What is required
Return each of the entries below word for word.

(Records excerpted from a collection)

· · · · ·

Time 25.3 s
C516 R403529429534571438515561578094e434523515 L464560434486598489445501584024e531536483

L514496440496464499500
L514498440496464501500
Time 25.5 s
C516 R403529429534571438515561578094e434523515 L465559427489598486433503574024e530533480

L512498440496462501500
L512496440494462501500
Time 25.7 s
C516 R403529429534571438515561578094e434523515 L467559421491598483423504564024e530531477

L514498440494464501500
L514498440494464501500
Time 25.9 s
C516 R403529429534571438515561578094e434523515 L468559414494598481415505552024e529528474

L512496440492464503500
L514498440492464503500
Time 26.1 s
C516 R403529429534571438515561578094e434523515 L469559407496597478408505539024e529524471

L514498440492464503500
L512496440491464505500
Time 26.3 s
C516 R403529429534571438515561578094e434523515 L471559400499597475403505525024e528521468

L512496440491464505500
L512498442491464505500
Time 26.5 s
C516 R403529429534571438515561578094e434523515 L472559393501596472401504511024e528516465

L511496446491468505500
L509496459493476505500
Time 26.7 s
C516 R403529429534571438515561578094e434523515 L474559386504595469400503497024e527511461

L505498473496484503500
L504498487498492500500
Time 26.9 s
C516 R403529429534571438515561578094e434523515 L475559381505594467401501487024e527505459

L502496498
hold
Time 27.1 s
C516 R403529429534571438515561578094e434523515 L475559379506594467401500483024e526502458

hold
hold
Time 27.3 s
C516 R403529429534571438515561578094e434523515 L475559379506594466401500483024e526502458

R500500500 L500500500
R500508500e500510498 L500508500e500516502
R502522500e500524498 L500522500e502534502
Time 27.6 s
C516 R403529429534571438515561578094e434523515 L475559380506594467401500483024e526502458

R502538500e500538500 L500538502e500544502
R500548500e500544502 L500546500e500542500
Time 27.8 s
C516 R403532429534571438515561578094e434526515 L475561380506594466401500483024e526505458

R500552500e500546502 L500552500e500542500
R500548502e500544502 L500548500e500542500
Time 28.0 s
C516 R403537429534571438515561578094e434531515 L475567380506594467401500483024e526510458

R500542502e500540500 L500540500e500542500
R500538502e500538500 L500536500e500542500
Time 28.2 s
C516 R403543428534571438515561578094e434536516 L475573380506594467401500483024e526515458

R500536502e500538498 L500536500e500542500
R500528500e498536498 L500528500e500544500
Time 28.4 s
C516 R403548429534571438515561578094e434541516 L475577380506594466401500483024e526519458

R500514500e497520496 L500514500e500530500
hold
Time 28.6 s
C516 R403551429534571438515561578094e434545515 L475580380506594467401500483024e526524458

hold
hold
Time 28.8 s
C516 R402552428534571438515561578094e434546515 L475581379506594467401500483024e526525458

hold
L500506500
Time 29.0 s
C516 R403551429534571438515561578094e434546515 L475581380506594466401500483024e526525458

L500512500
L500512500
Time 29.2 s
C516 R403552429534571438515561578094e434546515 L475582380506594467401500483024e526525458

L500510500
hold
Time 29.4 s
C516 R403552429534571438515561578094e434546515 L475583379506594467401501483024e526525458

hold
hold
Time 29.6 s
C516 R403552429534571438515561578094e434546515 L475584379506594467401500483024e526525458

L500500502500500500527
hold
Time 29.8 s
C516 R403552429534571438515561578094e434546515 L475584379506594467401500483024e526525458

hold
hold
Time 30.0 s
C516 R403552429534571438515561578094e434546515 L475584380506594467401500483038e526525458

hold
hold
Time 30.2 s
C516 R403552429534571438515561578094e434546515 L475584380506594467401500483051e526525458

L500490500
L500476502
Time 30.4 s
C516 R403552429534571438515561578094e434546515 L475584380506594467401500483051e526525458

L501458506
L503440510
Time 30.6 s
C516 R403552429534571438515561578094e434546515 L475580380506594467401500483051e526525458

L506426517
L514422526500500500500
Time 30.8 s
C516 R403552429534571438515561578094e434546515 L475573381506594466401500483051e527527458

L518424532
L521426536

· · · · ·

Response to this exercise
Time 25.3 s
C516 R403529429534571438515561578094e434523515 L464560434486598489445501584024e531536483

L514496440496464499500
L514498440496464501500
Time 25.5 s
C516 R403529429534571438515561578094e434523515 L465559427489598486433503574024e530533480

L512498440496462501500
L512496440494462501500
Time 25.7 s
C516 R403529429534571438515561578094e434523515 L467559421491598483423504564024e530531477

L514498440494464501500
L514498440494464501500
Time 25.9 s
C516 R403529429534571438515561578094e434523515 L468559414494598481415505552024e529528474

L512496440492464503500
L514498440492464503500
Time 26.1 s
C516 R403529429534571438515561578094e434523515 L469559407496597478408505539024e529524471

L514498440492464503500
L512496440491464505500
Time 26.3 s
C516 R403529429534571438515561578094e434523515 L471559400499597475403505525024e528521468

L512496440491464505500
L512498442491464505500
Time 26.5 s
C516 R403529429534571438515561578094e434523515 L472559393501596472401504511024e528516465

L511496446491468505500
L509496459493476505500
Time 26.7 s
C516 R403529429534571438515561578094e434523515 L474559386504595469400503497024e527511461

L505498473496484503500
L504498487498492500500
Time 26.9 s
C516 R403529429534571438515561578094e434523515 L475559381505594467401501487024e527505459

L502496498
hold
Time 27.1 s
C516 R403529429534571438515561578094e434523515 L475559379506594467401500483024e526502458

hold
hold
Time 27.3 s
C516 R403529429534571438515561578094e434523515 L475559379506594466401500483024e526502458

R500500500 L500500500
R500508500e500510498 L500508500e500516502
R502522500e500524498 L500522500e502534502
Time 27.6 s
C516 R403529429534571438515561578094e434523515 L475559380506594467401500483024e526502458

R502538500e500538500 L500538502e500544502
R500548500e500544502 L500546500e500542500
Time 27.8 s
C516 R403532429534571438515561578094e434526515 L475561380506594466401500483024e526505458

R500552500e500546502 L500552500e500542500
R500548502e500544502 L500548500e500542500
Time 28.0 s
C516 R403537429534571438515561578094e434531515 L475567380506594467401500483024e526510458

R500542502e500540500 L500540500e500542500
R500538502e500538500 L500536500e500542500
Time 28.2 s
C516 R403543428534571438515561578094e434536516 L475573380506594467401500483024e526515458

R500536502e500538498 L500536500e500542500
R500528500e498536498 L500528500e500544500
Time 28.4 s
C516 R403548429534571438515561578094e434541516 L475577380506594466401500483024e526519458

R500514500e497520496 L500514500e500530500
hold
Time 28.6 s
C516 R403551429534571438515561578094e434545515 L475580380506594467401500483024e526524458

hold
hold
Time 28.8 s
C516 R402552428534571438515561578094e434546515 L475581379506594467401500483024e526525458

hold
L500506500
Time 29.0 s
C516 R403551429534571438515561578094e434546515 L475581380506594466401500483024e526525458

L500512500
L500512500
Time 29.2 s
C516 R403552429534571438515561578094e434546515 L475582380506594467401500483024e526525458

L500510500
hold
Time 29.4 s
C516 R403552429534571438515561578094e434546515 L475583379506594467401501483024e526525458

hold
hold
Time 29.6 s
C516 R403552429534571438515561578094e434546515 L475584379506594467401500483024e526525458

L500500502500500500527
hold
Time 29.8 s
C516 R403552429534571438515561578094e434546515 L475584379506594467401500483024e526525458

hold
hold
Time 30.0 s
C516 R403552429534571438515561578094e434546515 L475584380506594467401500483038e526525458

hold
hold
Time 30.2 s
C516 R403552429534571438515561578094e434546515 L475584380506594467401500483051e526525458

L500490500
L500476502
Time 30.4 s
C516 R403552429534571438515561578094e434546515 L475584380506594467401500483051e526525458

L501458506
L503440510
Time 30.6 s
C516 R403552429534571438515561578094e434546515 L475580380506594467401500483051e526525458

L506426517
L514422526500500500500
Time 30.8 s
C516 R403552429534571438515561578094e434546515 L475573381506594466401500483051e527527458

L518424532
L521426536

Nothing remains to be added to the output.